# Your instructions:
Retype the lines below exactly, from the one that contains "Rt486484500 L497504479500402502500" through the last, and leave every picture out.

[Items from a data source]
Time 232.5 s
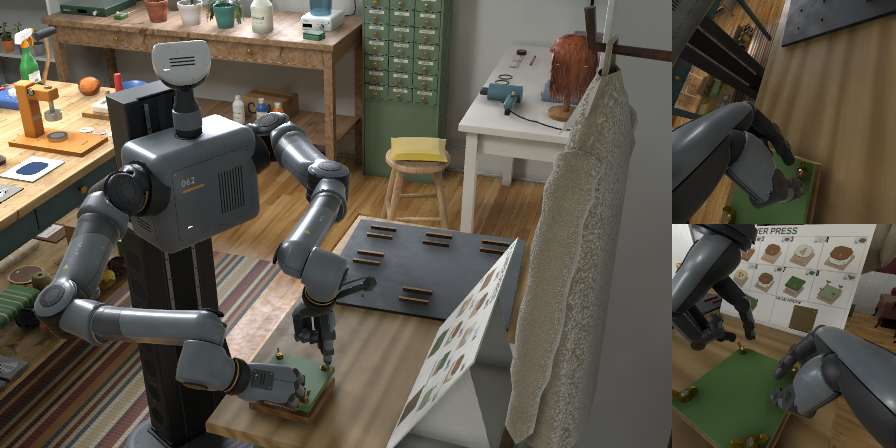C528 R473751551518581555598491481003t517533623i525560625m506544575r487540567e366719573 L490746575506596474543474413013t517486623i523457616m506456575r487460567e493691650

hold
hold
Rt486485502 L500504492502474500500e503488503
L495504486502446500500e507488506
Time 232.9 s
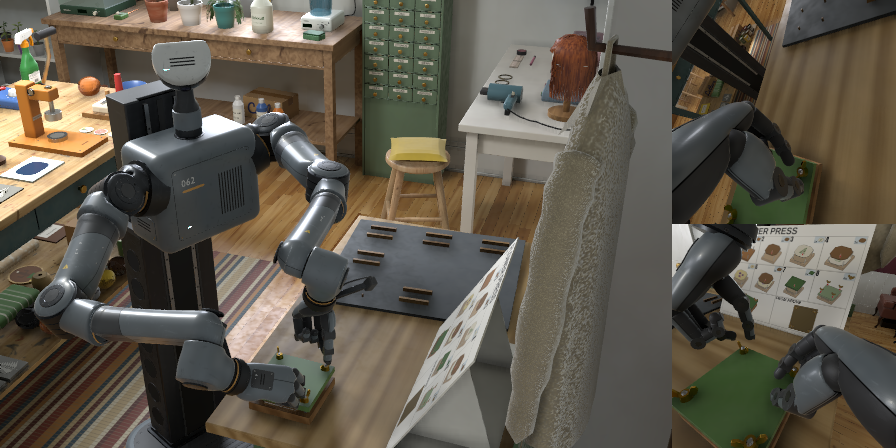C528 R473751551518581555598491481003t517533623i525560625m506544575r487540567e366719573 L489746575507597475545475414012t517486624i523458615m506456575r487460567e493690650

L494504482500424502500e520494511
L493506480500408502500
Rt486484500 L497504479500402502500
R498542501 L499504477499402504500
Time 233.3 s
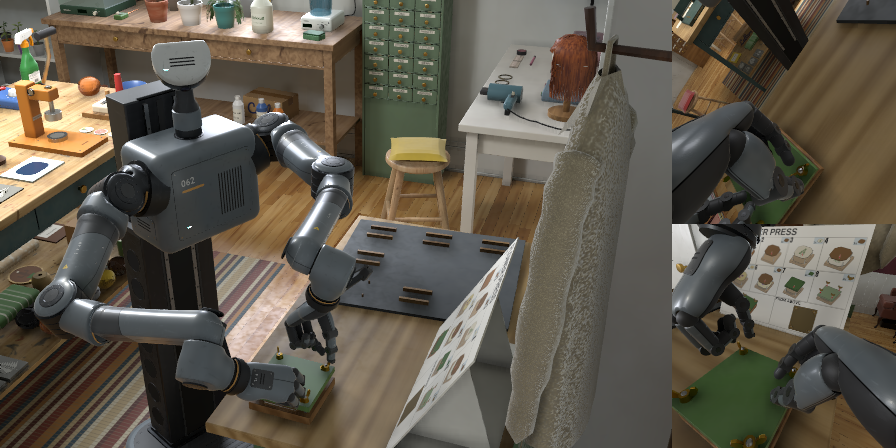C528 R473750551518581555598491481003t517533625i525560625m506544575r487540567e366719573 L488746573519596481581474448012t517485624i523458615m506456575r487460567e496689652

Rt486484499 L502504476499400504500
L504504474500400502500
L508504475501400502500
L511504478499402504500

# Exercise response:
Rt486484500 L497504479500402502500
R498542501 L499504477499402504500
Time 233.3 s
C528 R473750551518581555598491481003t517533625i525560625m506544575r487540567e366719573 L488746573519596481581474448012t517485624i523458615m506456575r487460567e496689652

Rt486484499 L502504476499400504500
L504504474500400502500
L508504475501400502500
L511504478499402504500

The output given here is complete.